In questo processo, le religioni, diverse tra loro, possono rappresentare ancora un mezzo valido per attraversare la via della pace? Hanno ancora questo valore, questa forza di poter essere spazio di dialogo?
Direi di sì, lo hanno ancora. Perché in Siria, così come in altri territori colpiti dai conflitti in corso, non sono distrutti solo i quartieri, gli edifici, le abitazioni… ma ad essere intaccato gravemente è anche il tessuto sociale.
In Siria non c’è più legge, non c’è più onestà, c’è corruzione… In questo caso quindi proprio le religioni dovrebbero avere un ruolo particolare e di rilievo per cercare di ricomporre questo tessuto sociale lacerato.
La Siria è sempre stata un mosaico di etnie diverse, di religioni diverse: speriamo che questo mosaico possa continuare ed essere riparato.
… e magari essere un domani un esempio di riappacificazione?
Sì, lo speriamo. Fino ad ora c’era stata una convivenza buona in Siria tra i vari gruppi etnici e religiosi. Era anche esemplare! Però ovviamente 13 anni di guerra hanno intaccato qualcosa anche qui, in questo “mosaico di convivenza”.
Siamo ospiti del Convegno nazionale delle Caritas d’Italia. La “caritas”, intesa come “caritas cristiana”, quale spazio trova oggi all’interno della nostra società?

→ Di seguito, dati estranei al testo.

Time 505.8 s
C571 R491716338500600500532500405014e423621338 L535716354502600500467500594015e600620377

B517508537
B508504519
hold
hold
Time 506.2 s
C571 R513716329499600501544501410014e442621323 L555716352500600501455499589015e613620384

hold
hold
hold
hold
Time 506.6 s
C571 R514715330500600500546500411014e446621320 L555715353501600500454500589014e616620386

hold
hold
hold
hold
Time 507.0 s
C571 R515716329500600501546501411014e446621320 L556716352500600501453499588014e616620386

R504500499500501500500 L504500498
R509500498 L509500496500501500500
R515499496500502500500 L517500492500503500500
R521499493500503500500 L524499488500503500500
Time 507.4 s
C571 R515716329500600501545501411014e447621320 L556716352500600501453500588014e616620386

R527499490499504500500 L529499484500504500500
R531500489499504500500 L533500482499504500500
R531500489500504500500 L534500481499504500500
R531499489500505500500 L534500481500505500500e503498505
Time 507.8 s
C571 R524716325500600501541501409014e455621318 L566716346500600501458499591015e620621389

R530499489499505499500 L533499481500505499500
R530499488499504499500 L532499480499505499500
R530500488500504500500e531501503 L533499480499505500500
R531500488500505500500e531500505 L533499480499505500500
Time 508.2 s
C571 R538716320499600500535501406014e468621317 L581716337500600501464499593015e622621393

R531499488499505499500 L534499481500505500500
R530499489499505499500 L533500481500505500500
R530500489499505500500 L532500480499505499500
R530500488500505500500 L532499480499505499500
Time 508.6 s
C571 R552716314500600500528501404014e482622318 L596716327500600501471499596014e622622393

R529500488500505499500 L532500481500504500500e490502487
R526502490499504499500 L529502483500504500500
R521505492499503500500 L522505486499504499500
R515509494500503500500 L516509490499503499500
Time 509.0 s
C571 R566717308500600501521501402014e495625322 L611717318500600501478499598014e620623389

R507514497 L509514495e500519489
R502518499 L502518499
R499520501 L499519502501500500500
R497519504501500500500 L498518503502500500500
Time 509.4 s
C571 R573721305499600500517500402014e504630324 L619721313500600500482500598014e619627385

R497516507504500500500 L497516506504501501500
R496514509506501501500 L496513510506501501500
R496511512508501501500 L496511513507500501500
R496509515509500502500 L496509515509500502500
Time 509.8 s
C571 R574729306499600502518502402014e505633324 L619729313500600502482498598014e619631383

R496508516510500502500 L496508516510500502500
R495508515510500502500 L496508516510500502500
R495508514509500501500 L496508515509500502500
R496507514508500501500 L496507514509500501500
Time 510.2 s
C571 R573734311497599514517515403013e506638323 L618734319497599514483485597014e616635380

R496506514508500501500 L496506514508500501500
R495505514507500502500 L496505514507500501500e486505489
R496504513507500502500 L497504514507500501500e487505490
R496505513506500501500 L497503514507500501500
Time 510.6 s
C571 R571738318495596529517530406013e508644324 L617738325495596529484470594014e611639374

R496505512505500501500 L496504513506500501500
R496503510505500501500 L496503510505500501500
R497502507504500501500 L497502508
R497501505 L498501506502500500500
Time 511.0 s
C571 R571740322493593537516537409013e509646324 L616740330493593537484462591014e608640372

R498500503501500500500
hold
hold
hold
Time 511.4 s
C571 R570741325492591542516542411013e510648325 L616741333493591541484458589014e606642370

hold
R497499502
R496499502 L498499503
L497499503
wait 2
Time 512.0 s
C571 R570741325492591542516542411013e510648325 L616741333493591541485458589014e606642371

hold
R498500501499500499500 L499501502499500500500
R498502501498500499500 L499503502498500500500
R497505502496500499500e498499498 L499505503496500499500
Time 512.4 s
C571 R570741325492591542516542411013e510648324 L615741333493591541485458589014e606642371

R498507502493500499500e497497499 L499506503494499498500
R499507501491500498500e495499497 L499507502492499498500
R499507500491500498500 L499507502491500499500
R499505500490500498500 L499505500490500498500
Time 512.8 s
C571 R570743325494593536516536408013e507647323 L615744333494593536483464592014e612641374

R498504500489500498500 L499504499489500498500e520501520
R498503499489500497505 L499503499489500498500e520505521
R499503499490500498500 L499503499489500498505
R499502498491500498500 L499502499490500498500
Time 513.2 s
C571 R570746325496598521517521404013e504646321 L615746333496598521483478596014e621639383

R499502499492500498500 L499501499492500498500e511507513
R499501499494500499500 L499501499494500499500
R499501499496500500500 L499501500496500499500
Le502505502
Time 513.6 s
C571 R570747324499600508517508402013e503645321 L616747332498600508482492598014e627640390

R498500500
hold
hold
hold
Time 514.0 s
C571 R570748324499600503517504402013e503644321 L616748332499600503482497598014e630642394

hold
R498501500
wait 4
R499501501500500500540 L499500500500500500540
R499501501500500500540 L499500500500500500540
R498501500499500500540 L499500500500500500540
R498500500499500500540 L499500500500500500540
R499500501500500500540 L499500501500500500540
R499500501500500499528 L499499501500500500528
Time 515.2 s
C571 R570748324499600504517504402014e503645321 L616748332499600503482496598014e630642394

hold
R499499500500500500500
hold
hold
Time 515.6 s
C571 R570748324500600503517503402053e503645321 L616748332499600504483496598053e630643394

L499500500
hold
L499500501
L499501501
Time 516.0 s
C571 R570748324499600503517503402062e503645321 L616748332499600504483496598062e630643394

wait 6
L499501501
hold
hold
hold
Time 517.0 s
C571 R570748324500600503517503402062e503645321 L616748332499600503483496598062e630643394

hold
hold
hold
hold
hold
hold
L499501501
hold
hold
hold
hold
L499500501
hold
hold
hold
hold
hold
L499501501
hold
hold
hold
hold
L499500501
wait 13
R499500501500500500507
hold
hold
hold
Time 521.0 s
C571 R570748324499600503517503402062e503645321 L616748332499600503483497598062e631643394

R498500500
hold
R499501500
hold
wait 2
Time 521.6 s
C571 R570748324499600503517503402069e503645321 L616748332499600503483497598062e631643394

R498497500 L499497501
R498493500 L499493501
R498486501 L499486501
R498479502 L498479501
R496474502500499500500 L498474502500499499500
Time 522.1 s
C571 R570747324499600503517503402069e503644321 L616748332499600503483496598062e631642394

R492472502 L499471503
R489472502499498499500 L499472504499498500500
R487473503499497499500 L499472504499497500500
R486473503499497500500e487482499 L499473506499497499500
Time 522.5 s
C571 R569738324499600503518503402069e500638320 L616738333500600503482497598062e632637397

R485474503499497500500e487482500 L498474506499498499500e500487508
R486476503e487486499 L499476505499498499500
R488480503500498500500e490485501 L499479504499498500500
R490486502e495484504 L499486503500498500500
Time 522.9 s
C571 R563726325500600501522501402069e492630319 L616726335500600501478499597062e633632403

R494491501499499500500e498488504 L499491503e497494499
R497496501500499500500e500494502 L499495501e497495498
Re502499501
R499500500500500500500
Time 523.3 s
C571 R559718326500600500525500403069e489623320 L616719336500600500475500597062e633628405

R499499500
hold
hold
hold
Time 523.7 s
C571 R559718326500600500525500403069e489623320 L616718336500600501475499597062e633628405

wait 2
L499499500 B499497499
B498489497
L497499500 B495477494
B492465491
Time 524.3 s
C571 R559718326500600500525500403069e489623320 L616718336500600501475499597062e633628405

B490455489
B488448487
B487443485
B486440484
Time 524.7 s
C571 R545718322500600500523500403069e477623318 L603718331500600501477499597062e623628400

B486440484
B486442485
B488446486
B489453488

Io ormai vivo da 44 anni fuori dall’Italia, forse quindi non posso dire una parola molto precisa su questo ma credo senza dubbio che la Caritas, intesa come Carità, è proprio uno dei tre elementi fondamentali della Chiesa, che si fonda sui tre pilastri: quello della Parola di Dio, il pilastro dei Sacramenti e il pilastro della Carità appunto, elemento essenziale pertanto dell’essere Chiesa stesso.
Naturalmente le Caritas diocesane e parrocchiali sono una parte preponderante di questo terzo pilastro: sono organizzate, hanno molta competenza e mettono in campo un grande apporto non solo dal punto di vista umanitario, ma anche di ricostruzione sociale.